De todas maneras, mi vida debía continuar, así que fui al trabajo todos los días, como de costumbre, y al regresar procuraba desviar la vista para no presenciar el desmembramiento del pobre pájaro buscando su pico rojo. No lo lograba, aunque cerrara los ojos, la imagen seguía ahí. Procuraba descansar, pero la imagen persistía, amenazante, perversa, como si quisiera darme un mensaje de advertencia. Yo no lograba descifrar qué me pasaba, tal vez era mejor eliminar la cafeína de mi dieta, hacer más ejercicio, pasar menos tiempo en casa. Era probable que el espacio me estuviera volviendo loco. Buscaría un lugar para mudarme cuanto antes.
Mi contrato terminaba en seis meses, por lo que si me iba, perdería mi garantía. Pero nada valía más que mi cordura. Mientras buscaba algún sitio que se ajustara a mi presupuesto, los tonos del cuadro empezaban a cambiar, las hojas desaparecían en un verde pantanoso y todo lo que quedaba era el fragmento del pájaro, ese pico, cada vez más filudo, que amenazaba con romper el cuadro.
Finalmente había encontrado el lugar y llegó el día de la mudanza. Empaqué todas mis cosas, pero no podía irme así nada más, sentía el deber de destruir el cuadro para que ese pico no me persiguiera. Cuidadosamente, tomé el desarmador que había utilizado para desarmar mi cama y rasgué el lienzo, lo partí por la mitad, separando por siempre al pájaro de la jungla ―que quizás era una jaula― pero no había atinado a destruir el pico, seguía ahí, completo, intacto. Cómo hubiera deseado tener unas tijeras, pero ya no quedaba tiempo. Debía empacar toda la evidencia y partir antes de que la casera volviera y se percatara de la ausencia del cuadro de su hija.

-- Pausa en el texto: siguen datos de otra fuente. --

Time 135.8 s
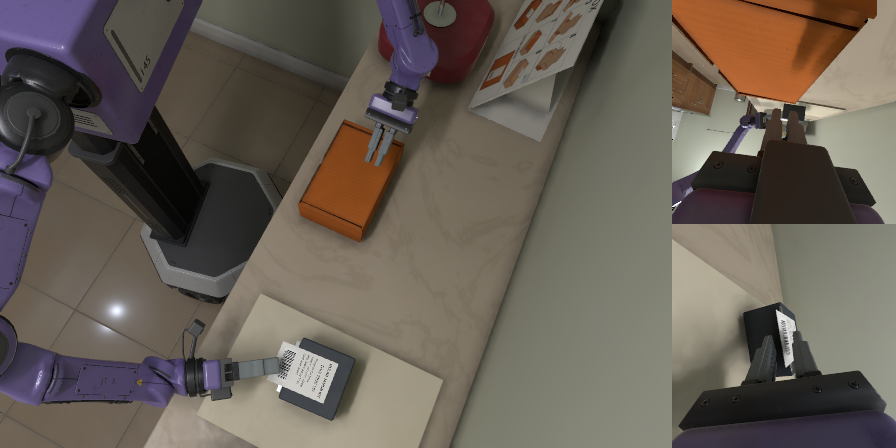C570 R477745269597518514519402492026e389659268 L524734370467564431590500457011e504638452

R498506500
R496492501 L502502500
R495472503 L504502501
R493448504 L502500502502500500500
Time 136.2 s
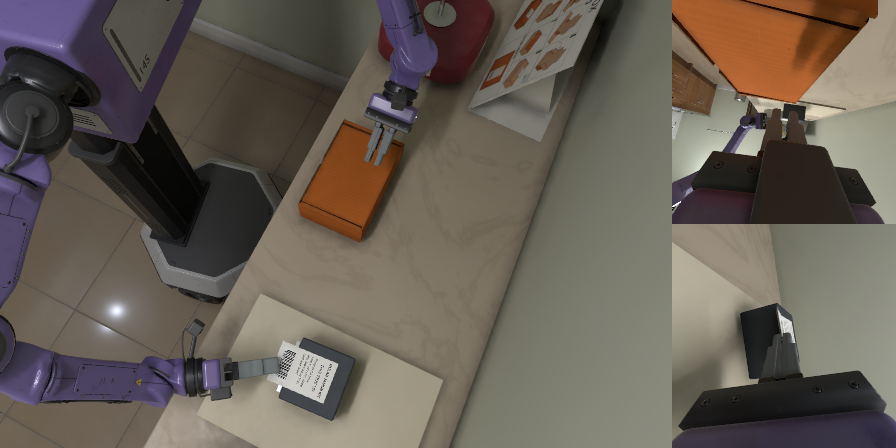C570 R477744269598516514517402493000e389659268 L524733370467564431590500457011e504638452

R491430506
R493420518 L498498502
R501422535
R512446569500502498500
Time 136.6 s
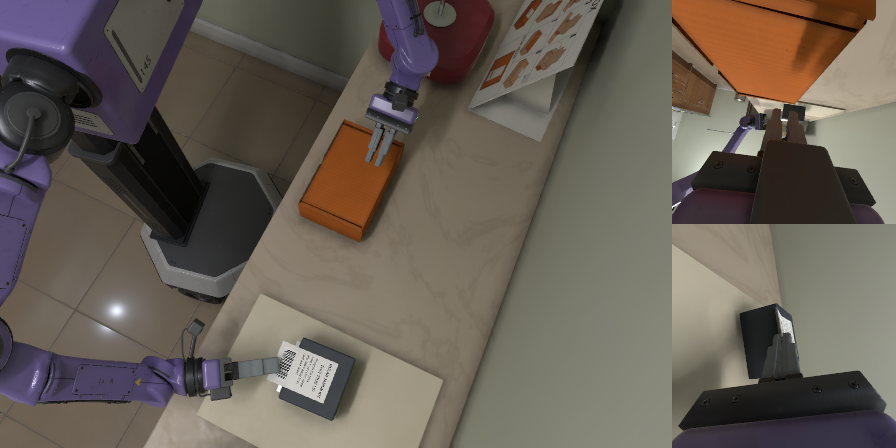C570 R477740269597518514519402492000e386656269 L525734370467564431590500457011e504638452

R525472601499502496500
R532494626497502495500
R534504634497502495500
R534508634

Estaba decidido, una vez cruzada la puerta, desaparecería, sin dejar rastro ni contacto, cambiaría mi número o sencillamente dejaría de contestar. Consideré cambiar mi identidad, pero un atisbo de cordura volvió a mí. Esa pobre viejita no asociaría mi partida a la desaparición del cuadro, dejaría la puerta abierta para simular que alguien ha podido entrar a robar las cosas y al no encontrar nada de valor, se llevaría el cuadro, seguramente valioso por su nivel de abstracción.
Saqué mi maleta, dejé las bolsas de basura que contenían el cuadro roto afuera de mi nuevo edificio y pude divisar un filo puntiagudo que destacaba en medio de la bolsa, amenazando con romperla, de la misma forma en la que había roto mi cordura.